A simple sequence learners can follow every time

This gives the course a repeatable method. Learners can use it for research, planning, slide-building, proposals and strategy work.

1

Name the expert

Choose the most useful person to sit next to you: strategist, researcher, lawyer, consultant, marketer or analyst.

2

Explain the real task

Describe the actual project, who it is for, why it matters and what the pressure points are.

3

Ask for scaffolding first

Request angles, questions, risks, patterns or a structure before asking for the final finished deliverable.

4

Refine and tighten

Use the first result as context, then ask for sharper, more specific and more audience-aware outputs.

Course Checklist

Use this inside the lesson

These blocks can be used directly in the course delivery. They help make the site feel like a true lesson asset rather than a separate gimmick.

Live facilitation ideas

  • Ask learners to pick one real project they are already working on.
  • Have them write a weak prompt first, then compare it to a stronger version.
  • Use the builder live on screen to show how a small framing shift improves the result.
  • Make them swap prompts with a partner and improve each other’s structure.

Takeaway outcomes

  • Learners leave with a reusable research prompt framework.
  • They understand how to generate better angles instead of generic filler.
  • They gain confidence translating messy ideas into structured requests.
  • They see prompting as a professional skill, not a novelty trick.
FAQ

Questions learners usually ask

These are useful to include beneath the workshop during the course, especially for people who are new to prompting.

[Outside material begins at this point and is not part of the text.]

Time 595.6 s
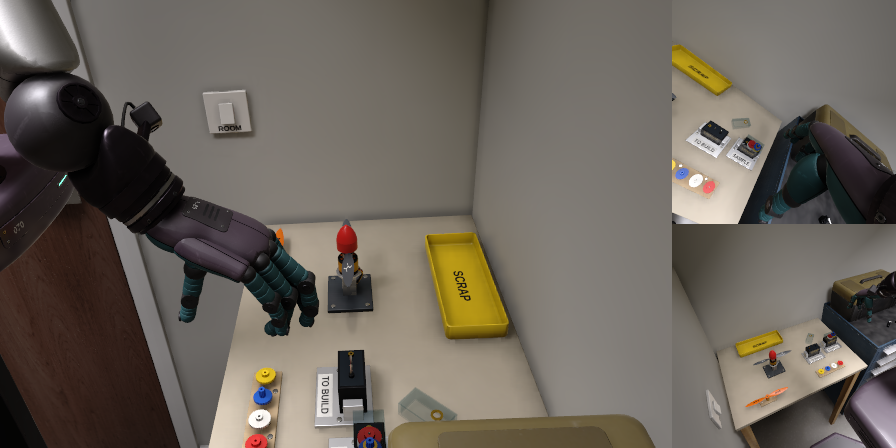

Why not just ask the question directly?

Because the model will often give a shallow answer. Strong scaffolding creates stronger research directions, better structure and far more relevant output.

How much detail is too much?

Usually less than people think. If the context changes the meaning of the task, include it. If it adds clutter and does not affect the job, remove it.

Should I ask for the final deliverable?

Often not at first. Ask for angles, questions, risks or a structure. Then refine. This usually produces better work than jumping straight to a polished final version.